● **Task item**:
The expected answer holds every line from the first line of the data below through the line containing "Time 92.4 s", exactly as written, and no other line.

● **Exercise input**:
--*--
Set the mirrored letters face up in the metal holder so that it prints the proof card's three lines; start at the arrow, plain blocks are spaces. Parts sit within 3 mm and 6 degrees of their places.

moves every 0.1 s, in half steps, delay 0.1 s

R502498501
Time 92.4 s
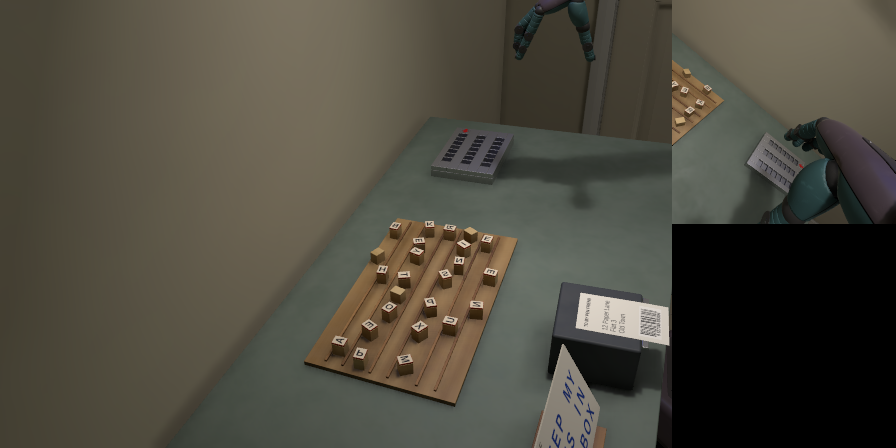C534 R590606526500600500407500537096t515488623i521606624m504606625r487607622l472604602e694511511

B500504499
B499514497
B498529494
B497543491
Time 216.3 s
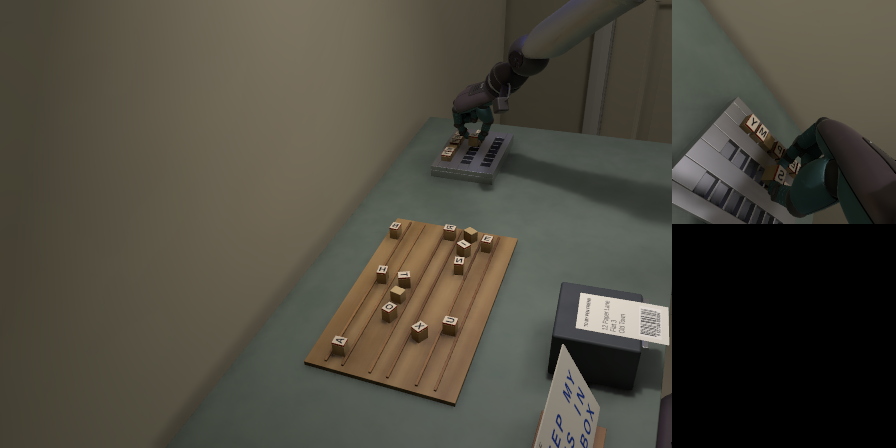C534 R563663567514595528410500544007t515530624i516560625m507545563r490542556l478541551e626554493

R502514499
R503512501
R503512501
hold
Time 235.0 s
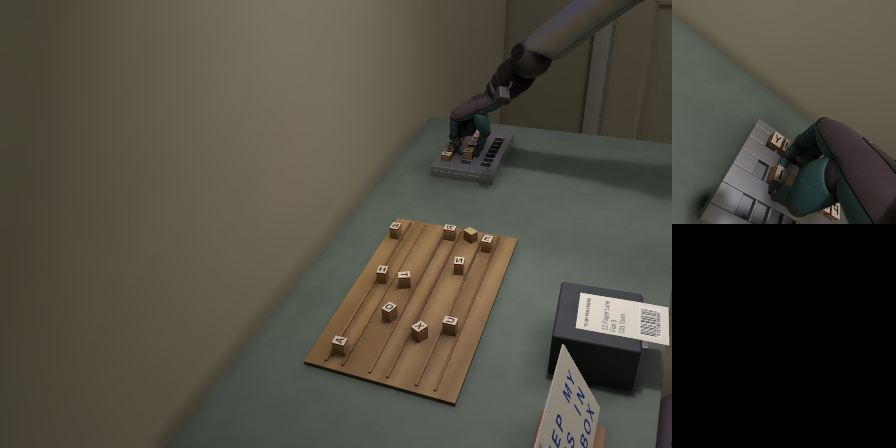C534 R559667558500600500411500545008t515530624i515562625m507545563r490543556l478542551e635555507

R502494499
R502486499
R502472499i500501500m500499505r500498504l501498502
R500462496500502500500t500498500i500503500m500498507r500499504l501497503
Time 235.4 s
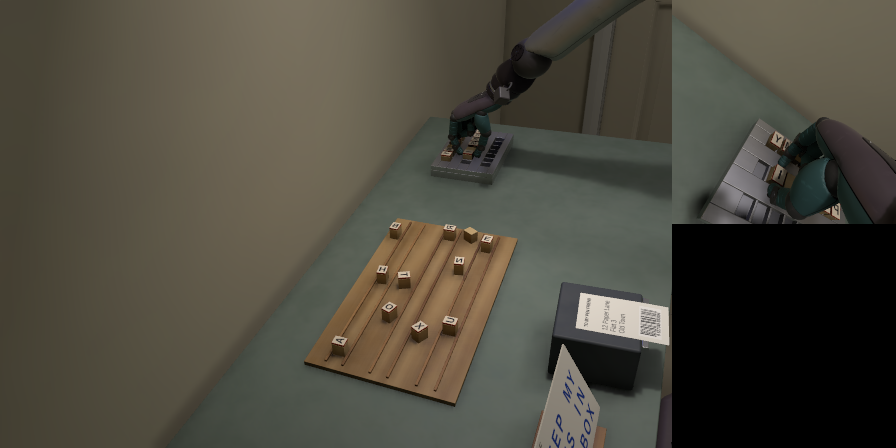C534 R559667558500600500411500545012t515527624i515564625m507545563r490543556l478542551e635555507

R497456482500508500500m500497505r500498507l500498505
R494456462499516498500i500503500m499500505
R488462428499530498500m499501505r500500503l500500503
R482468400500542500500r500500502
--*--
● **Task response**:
Set the mirrored letters face up in the metal holder so that it prints the proof card's three lines; start at the arrow, plain blocks are spaces. Parts sit within 3 mm and 6 degrees of their places.

moves every 0.1 s, in half steps, delay 0.1 s

R502498501
Time 92.4 s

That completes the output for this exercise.